In the latter case, you can decide the amount of payout, which, according to your estimate, would suffice for the needs of your loved ones after your death and buy a policy accordingly. The insurer will then make calculations to spread the cost of life insurance over monthly premiums.
Since it is impractical to try to determine how much a life insurance policy costs on average for everyone, to get an estimate regarding the cost of a life insurance policy which would be right for you, we need to assess the individual circumstances and personal needs that majorly influence the cost.
Some of the most common considerations include your cost of living, your mortgage, the size of payout you expect, the type of insurance, your saleable assets and your existing savings. Generally, if you buy a policy which requires you to pay lower monthly premiums, the payout will certainly be low too.
Possibly one of the biggest determinants of the cost of a life insurance policy is the level of risk that the insurer associates with the policy holder. Thus, the greater the risk, the higher the premiums.
Average cost of life insurance
As we mentioned earlier, it is difficult to arrive at an average cost of a life insurance policy. The primary reason for our inability to do so, is the fact that the needs of each individual differs greatly from each other. For example, the needs that you presently have are certainly different from those of your children or parents. But it is quite possible that you may both need the same type of insurance policy.
Insurers generally take the following factors into consideration when determining your overall health and risk involved:
- Status as a non-smoker or smoker
- The medical history of your family
- Concerns relating to your lifestyle such as alcohol consumption
- Pre-existing medical conditions
- Whether or not you have been diagnosed with mental health issues
This is not the complete list and different insurers may have different criteria to evaluate the level of risk that you pose to them as a policy holder. Different insurers ask different questions and have different levels of scrutiny involved in their profiling of policyholders.
What you do for a living also plays an important role when it comes to the risk that you carry.
If your job requires you to work in dangerous environments such as around explosives, wild animals or underwater, you will naturally be liable to pay a higher premium amount compared to those having a low risk job such as a primary school teacher or office worker.
Another factor that can affect the estimate of your life insurance policy is the status of your employment. As a self employed individual, your personal situation may not be entirely clear to the insurer and it may also be difficult for you to obtain a high credit score.

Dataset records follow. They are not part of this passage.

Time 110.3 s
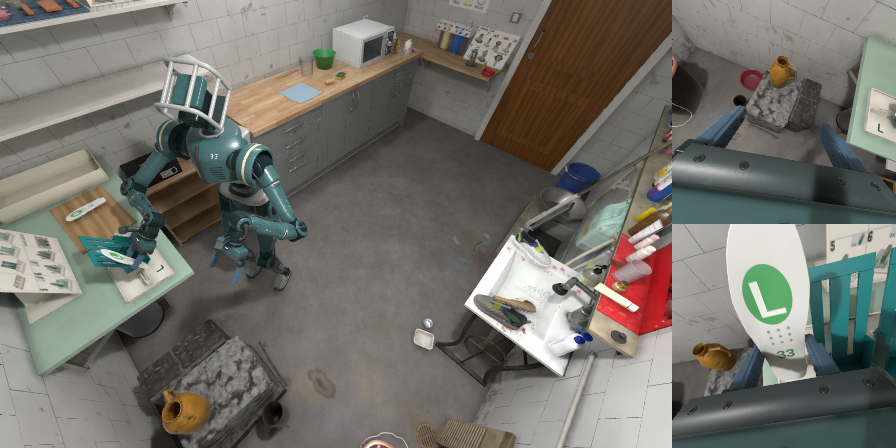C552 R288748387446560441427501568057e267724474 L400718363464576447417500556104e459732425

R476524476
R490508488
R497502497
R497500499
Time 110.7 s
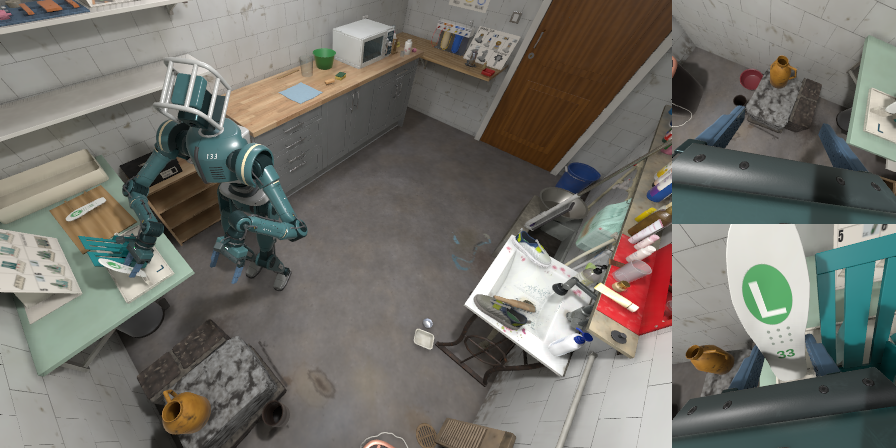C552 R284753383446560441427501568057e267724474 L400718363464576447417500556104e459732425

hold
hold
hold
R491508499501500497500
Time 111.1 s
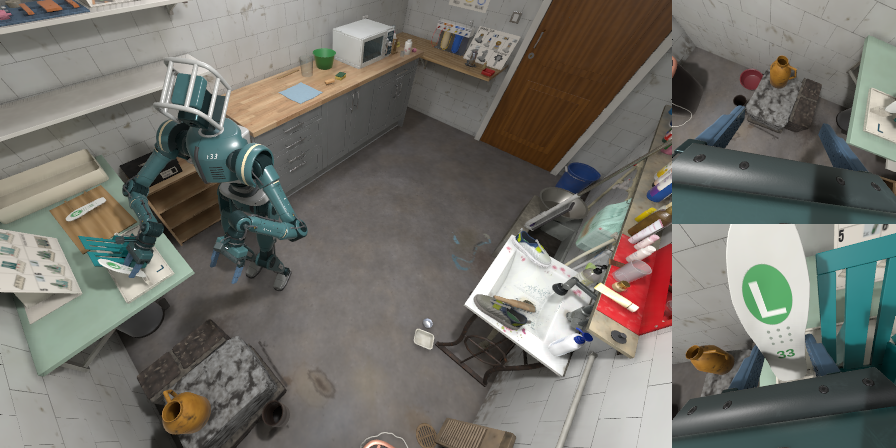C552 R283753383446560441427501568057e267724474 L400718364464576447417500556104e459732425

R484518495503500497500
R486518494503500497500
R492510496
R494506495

How you can make a difference to the approximate cost of your life insurance policy
The only way in which you can reduce the monthly payments that you make towards your life insurance policy is to make some projections for the future, specifically the time at which you will buy the policy.
For instance, if you have been a smoker throughout your adulthood but have quit smoking just a week prior to the visit to the insurer, it is very unlikely that it will help you lower your premium amount. You should be smoke free for a period of at least one year so that your insurer places you in the category of a non smoker. It should be noted that smoking includes nicotine products such as e-cigarettes and nicotine patches as well.
A similar logic is applicable to all lifestyle habits. For instance, if you were to lose weight or cut down on your alcohol consumption, the amount that you will need to pay as a premium will certainly be lower than what you would have paid had you not made those lifestyle changes.
Since it is extremely difficult to make changes to premium amounts once the policy has been taken out, it is advised that you make these lifestyle changes beforehand to lower the cost of your life insurance policy.
The cost of a life insurance policy will vary depending on which stage of life you are in and your overall financial situation. If you are considering buying a life insurance policy, it is advisable to get professional guidance before you commit to anything.